LESOTHO is confronting a dangerous paradox: as crime becomes more brazen, violent and organised, the very institution mandated to protect citizens is struggling to perform even its most basic functions.
The recent revelations by the Inspector of Police, Advocate Motlatsi Mapola, that the Lesotho Mounted Police Service (LMPS) is failing to meet all four of its core policing objectives should alarm every Mosotho.
At the heart of the problem is capacity. Poor training, entrenched corruption, weak leadership systems and chronic under-resourcing have hollowed out the LMPS from within. This is not a matter of isolated incompetence but of a system allowed to decay over many years. When murder dockets lie untouched for more than a decade, when firearms exhibits disappear from custody, and when police officers themselves are implicated in supplying weapons to criminals, the rule of law is not merely strained, it is totally expunged.
The absence of a functional forensic laboratory is perhaps the most glaring symbol of this collapse. Serious crimes cannot be investigated effectively without timely forensic evidence. The fact that Lesotho continues to rely on laboratories in South Africa is a costly and unreliable arrangement that has produced massive backlogs. Cases dating back to 2014 remain unresolved because samples were never analysed. Justice delayed is justice denied — not only to victims and their families, but also to accused persons left indefinitely in legal limbo.
What makes this failure especially troubling is that it is neither new nor unavoidable. The need for a local forensic laboratory has been repeatedly raised, and technical expertise exists within the country. Its continued absence reflects a failure of political prioritisation rather than any insurmountable technical barrier. In a context where the government routinely invokes security and stability, neglecting such basic investigative infrastructure is indefensible.

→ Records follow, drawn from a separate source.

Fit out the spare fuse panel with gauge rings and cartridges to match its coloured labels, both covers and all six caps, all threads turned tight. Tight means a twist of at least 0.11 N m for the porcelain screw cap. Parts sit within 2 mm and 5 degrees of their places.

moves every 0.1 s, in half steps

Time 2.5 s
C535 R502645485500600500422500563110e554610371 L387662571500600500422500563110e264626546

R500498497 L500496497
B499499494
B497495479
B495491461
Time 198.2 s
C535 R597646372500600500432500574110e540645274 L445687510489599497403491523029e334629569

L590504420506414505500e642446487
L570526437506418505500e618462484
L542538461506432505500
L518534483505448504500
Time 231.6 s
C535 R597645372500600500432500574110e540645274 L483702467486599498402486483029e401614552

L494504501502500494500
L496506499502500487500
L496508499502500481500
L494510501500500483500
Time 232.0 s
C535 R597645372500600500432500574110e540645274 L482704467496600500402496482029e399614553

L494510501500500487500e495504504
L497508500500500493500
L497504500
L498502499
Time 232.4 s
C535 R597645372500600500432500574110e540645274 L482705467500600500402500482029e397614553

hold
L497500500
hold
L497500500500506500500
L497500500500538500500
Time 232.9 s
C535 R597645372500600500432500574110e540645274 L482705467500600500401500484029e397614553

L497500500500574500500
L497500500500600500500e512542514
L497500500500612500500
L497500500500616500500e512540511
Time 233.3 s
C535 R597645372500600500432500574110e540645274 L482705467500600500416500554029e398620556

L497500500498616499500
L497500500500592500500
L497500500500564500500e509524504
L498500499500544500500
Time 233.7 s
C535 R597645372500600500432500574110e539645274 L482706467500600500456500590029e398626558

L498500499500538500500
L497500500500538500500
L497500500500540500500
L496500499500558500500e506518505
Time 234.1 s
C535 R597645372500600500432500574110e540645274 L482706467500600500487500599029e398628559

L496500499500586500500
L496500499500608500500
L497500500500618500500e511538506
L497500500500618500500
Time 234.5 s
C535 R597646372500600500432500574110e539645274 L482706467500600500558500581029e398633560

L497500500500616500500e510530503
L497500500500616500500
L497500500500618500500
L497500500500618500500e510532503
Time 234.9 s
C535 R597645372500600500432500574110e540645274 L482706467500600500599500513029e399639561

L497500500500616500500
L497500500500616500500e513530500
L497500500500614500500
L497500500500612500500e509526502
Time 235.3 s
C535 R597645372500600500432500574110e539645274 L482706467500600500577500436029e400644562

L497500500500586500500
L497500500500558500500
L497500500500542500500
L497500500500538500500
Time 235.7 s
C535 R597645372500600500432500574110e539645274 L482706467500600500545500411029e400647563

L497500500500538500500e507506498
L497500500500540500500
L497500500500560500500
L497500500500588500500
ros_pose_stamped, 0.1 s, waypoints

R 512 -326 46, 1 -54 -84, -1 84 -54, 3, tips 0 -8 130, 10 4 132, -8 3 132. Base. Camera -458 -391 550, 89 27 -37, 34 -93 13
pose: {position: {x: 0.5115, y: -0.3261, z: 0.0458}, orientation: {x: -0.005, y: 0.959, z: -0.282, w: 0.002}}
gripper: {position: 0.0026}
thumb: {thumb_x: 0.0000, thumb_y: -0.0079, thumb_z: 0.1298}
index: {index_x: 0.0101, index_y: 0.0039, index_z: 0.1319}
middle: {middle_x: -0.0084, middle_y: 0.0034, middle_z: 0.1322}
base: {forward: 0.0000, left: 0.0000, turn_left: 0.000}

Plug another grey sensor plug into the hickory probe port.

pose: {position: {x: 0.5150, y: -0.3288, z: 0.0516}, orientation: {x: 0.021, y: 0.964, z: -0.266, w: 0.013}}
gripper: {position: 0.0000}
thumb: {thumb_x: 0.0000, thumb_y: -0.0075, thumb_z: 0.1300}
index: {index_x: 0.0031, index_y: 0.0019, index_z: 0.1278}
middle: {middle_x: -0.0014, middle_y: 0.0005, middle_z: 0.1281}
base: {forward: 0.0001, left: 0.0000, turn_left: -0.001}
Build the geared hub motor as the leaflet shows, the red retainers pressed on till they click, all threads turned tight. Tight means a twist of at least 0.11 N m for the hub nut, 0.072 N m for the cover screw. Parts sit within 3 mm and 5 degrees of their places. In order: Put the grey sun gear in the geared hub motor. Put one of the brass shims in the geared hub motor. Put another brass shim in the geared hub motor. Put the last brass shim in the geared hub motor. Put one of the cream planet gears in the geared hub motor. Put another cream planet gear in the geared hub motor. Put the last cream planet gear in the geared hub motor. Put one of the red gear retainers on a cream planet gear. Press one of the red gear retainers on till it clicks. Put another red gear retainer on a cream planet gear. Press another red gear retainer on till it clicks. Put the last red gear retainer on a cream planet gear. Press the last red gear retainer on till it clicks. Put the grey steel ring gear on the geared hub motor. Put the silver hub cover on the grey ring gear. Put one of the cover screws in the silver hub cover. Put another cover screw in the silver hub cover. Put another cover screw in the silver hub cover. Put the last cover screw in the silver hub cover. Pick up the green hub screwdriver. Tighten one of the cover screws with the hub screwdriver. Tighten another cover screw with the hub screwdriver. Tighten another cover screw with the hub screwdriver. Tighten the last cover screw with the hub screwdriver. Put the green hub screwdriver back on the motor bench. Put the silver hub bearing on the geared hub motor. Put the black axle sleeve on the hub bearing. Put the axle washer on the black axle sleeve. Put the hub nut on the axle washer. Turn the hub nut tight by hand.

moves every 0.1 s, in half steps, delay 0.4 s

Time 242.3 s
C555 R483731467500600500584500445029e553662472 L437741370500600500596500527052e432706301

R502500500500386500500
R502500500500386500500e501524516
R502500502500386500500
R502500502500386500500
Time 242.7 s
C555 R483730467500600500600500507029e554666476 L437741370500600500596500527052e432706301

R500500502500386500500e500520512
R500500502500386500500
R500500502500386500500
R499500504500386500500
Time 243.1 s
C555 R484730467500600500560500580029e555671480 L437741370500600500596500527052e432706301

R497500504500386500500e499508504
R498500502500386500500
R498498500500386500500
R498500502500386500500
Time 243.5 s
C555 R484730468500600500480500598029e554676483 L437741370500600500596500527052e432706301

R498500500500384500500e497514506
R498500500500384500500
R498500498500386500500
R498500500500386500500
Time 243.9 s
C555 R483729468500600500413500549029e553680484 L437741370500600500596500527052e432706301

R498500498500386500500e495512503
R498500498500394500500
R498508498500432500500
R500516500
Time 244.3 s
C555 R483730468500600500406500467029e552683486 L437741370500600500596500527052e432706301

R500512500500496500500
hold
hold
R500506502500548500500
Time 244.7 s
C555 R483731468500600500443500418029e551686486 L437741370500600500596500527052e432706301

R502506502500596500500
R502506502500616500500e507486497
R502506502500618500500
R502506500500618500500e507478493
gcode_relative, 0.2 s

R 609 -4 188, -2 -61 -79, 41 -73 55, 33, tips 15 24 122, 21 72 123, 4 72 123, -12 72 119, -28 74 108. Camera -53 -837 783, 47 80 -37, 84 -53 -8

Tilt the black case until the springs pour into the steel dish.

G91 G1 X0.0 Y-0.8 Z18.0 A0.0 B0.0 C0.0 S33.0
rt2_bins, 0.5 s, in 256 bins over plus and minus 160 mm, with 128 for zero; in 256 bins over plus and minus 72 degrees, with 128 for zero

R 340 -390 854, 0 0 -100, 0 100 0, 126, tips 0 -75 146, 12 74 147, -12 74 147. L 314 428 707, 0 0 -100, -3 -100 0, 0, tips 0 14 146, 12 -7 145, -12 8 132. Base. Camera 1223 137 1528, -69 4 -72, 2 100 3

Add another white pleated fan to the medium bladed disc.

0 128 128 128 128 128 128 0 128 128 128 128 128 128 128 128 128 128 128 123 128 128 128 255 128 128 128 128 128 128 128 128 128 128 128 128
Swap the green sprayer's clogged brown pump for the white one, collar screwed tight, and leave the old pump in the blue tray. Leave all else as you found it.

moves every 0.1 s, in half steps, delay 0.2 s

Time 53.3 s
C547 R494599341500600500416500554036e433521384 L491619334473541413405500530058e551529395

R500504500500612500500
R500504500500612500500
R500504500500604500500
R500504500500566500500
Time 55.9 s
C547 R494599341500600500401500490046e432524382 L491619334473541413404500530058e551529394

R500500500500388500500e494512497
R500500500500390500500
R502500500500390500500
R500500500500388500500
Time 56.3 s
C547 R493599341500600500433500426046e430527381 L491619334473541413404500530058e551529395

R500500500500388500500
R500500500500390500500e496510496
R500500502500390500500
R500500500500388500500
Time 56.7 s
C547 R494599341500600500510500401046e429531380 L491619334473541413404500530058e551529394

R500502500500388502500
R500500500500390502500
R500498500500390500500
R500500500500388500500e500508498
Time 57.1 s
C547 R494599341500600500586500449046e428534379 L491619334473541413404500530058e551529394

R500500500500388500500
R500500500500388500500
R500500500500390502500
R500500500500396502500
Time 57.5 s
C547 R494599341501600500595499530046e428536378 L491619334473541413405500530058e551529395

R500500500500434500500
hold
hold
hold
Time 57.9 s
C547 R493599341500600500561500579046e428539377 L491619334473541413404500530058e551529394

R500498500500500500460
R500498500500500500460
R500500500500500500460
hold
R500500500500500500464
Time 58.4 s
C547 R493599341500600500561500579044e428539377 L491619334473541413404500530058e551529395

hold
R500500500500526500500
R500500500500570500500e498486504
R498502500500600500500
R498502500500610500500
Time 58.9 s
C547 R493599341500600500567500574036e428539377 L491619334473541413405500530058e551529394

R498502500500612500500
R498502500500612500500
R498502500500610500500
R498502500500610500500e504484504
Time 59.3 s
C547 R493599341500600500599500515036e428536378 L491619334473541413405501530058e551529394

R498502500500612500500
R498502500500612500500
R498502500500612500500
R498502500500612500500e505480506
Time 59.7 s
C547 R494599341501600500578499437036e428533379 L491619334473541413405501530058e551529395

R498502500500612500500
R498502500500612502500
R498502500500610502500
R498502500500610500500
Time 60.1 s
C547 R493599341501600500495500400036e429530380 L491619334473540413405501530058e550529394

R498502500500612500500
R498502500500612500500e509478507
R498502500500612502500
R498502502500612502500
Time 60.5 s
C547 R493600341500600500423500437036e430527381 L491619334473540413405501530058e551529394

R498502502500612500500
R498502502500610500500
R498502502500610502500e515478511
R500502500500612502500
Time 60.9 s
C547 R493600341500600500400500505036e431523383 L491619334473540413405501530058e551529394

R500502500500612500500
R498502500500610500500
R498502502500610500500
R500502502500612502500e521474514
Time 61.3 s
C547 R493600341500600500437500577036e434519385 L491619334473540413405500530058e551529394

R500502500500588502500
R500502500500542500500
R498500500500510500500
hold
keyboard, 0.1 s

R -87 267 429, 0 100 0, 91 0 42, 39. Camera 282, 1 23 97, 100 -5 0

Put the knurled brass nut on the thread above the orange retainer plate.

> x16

Equally disturbing is the state of training and professional standards within the police service. According to Adv Mapola, many officers assigned to investigations are simply not adequately trained. Poorly drafted dockets, unconstitutional evidence-gathering and procedural blunders have become so commonplace that High Court judges now regularly reprimand police officers in open court. This is not merely embarrassing; it fatally undermines prosecutions and emboldens criminals who know that the likelihood of conviction is slim.
The erosion of professionalism is closely intertwined with corruption. When officers deliberately sabotage cases or collude with criminals, policing ceases to be a public service and becomes a private enterprise. Reports of state firearms being stolen and sold by members of the security forces represent a catastrophic breach of public trust. It is impossible to combat armed crime when those entrusted with weapons are supplying the very networks they are meant to dismantle.
Oversight mechanisms, which should serve as a corrective, are themselves being systematically weakened. The Office of the Inspector of Police, established to ensure accountability within the LMPS, is critically understaffed and under-resourced. That an institution responsible for nationwide inspections operates with only four officers and no dedicated vehicle is nothing short of scandalous. Oversight without capacity is oversight in name only.
The pending reforms under the Tenth Constitutional Amendment — including the establishment of an Independent Security Sector Oversight, Inspectorate and Complaints Authority — cannot come soon enough. Yet laws and structures alone will achieve little unless matched by genuine political will to get things done. Autonomy must be real, not symbolic, and oversight bodies must be adequately funded and protected from political interference.
Operational mismanagement further weakens crime prevention. The routine deployment of police officers to direct traffic — a responsibility that Adv Mapolsa said properly belongs to Traffic Commissioners — is a gross misuse of scarce human resources. While officers wave cars through intersections, stock theft syndicates operate with impunity and violent crimes go unsolved. This is not merely inefficient; it is maladministration, as Adv Mapola rightly observes.
Ultimately, the crisis within the LMPS reflects a broader failure of governance. Policing cannot succeed in isolation from the state that sustains it. Recruitment, training, equipment, forensic capacity and oversight all require sustained investment and strategic leadership. Short-term fixes and reactive rhetoric will not reverse years of neglect.
For ordinary citizens, the consequences are dire. Fear has become normalised. Communities lose faith in reporting crime. Vigilantism becomes tempting where formal justice fails. This is the slippery slope away from constitutional order and towards lawlessness.
If the government is serious about restoring safety, it must begin by restoring the integrity and capacity of the police service. That means confronting corruption without fear or favour, investing in skills and infrastructure, and empowering independent oversight.